Red Hat, which IBM bought for about $33 billion, is key to what Mr. Krishna called the latest enduring platform in the company's 109-year history. IBM said it has already built platforms in mainframe computers, information technology services and middleware, a term for software that sits between operating systems and narrower applications.

The latest platform is a bet that customers will rely on multiple cloud services, which it calls the hybrid cloud. IBM's platform allows developers to write their code once, and deploy it to these various clouds. Red Hat, founded in 1993 in North Carolina, provides crucial technology. It uses a proprietary version of Linux, the open-source operating system prevalent in the cloud. IBM closed on its Red Hat acquisition in July 2019.

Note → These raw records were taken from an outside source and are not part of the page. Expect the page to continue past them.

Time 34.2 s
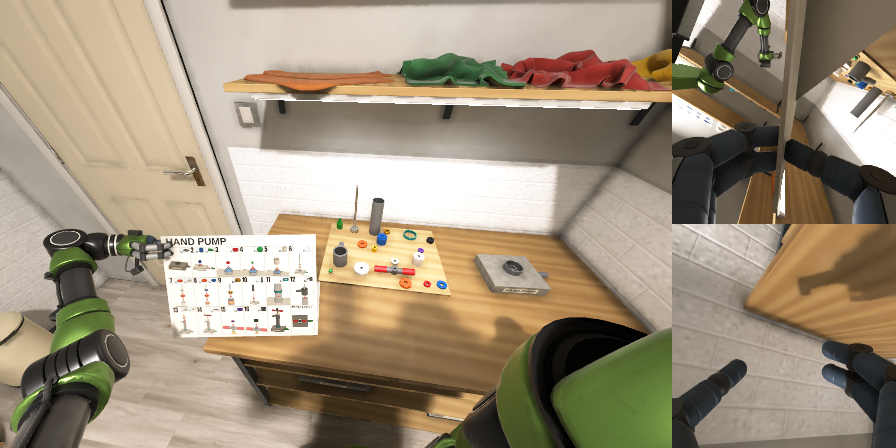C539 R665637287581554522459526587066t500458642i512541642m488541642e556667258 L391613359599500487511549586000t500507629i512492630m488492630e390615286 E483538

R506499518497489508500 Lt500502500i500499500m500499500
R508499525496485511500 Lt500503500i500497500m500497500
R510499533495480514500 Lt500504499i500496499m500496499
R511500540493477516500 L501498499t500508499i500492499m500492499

IBM is betting that this open-source, hybrid-cloud platform will be a foundation for the sale of higher-margin services such as software applications and artificial intelligence.

During a presentation to investors Thursday, Mr. Krishna and Chief Financial Officer James Kavanaugh said that every $1 spent on Red Hat platforms leads to $3 to $5 in the sale of applications and middleware and $6 to $8 in the sale of advanced services such as application modernization, intelligent workflows, multicloud management, security and compliance. IBM expects to share that additional revenue with third parties.

"If it works, it could be a turning point, similar to the one at Microsoft, when [former CEO Steve Ballmer] said we are all in on the cloud," said Daryl Plummer, chief of research for cloud computing at Gartner Inc. "If it doesn't work, it could be a turning point of a different sort."

Like Microsoft's current CEO, Satya Nadella, Mr. Krishna has an engineering background. "He understands software and AI and what creates business value from technology," said Ted Schadler, a principal analyst at Forrester Research Inc. "That opens up a lot, because everything in business is derived from technology and data."